Ok, I think I'm done. Have a good weekend, everyone!

Tuesday, May 5, 2009

Phone Post 18

Sorry. Despite my boredom, I can't bring myself to focus and write a legit blog post. Maybe tomorrow? I do have a lot to report, so I'll try, I promise!

Sunday, May 3, 2009

Snoozy

I'm tired, but I don't want anyone to worry, I'm doing well. Maybe I'll write about my date and my day today, tomorrow. For now, I rest -- goodnight!

Saturday, May 2, 2009

Date Night!

Today I went with Dad to the bank. Actually, I sat in the car while he went to the bank. Then we went to Market Basket to get some ice cream, and next door to the liquor store for beer. Then, again, I came home and took an hour and a half nap. It is crazy how quickly I get drained from doing the smallest things.

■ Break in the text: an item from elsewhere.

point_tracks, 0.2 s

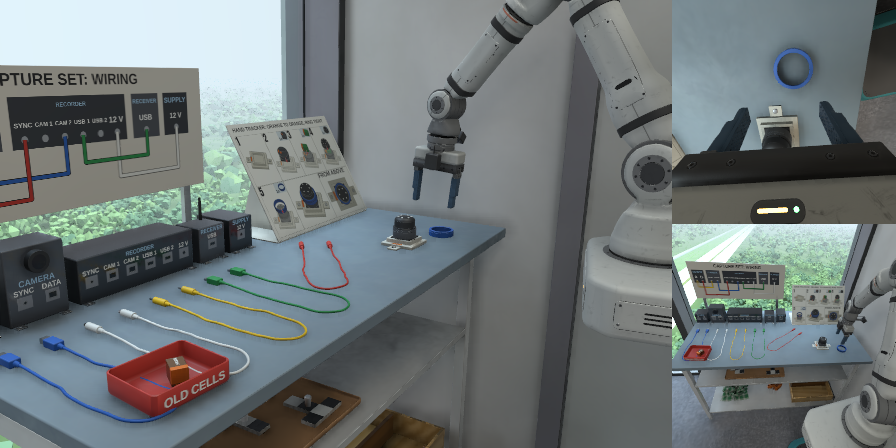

However, in super big news, I am going on a date tonight! Assuming I can manage to rest for 3 hours, Jayson and I are going to Chili's for dinner! I've got nothing else really to report, but I didn't write anything official except for two texts yesterday, so there is my full report for today. Have a good day everyone! :)

**UPDATE** I'm wearing jeans!! I feel like a real person -- this is the most exciting day EVER!!

Friday, May 1, 2009

Phone Post 17

I had a fun night watching the Bruins (win) with Alex, but as I try to go to sleep, my legs are tired. This usually only happens after workin a long day. Weird.

Phone Post 16

I'm sitting here with Grammy, she's knitting, I'm crotcheting. She had her knee done 10 months ago. I had my hip done 3 weeks ago. Have a good Friday everyone!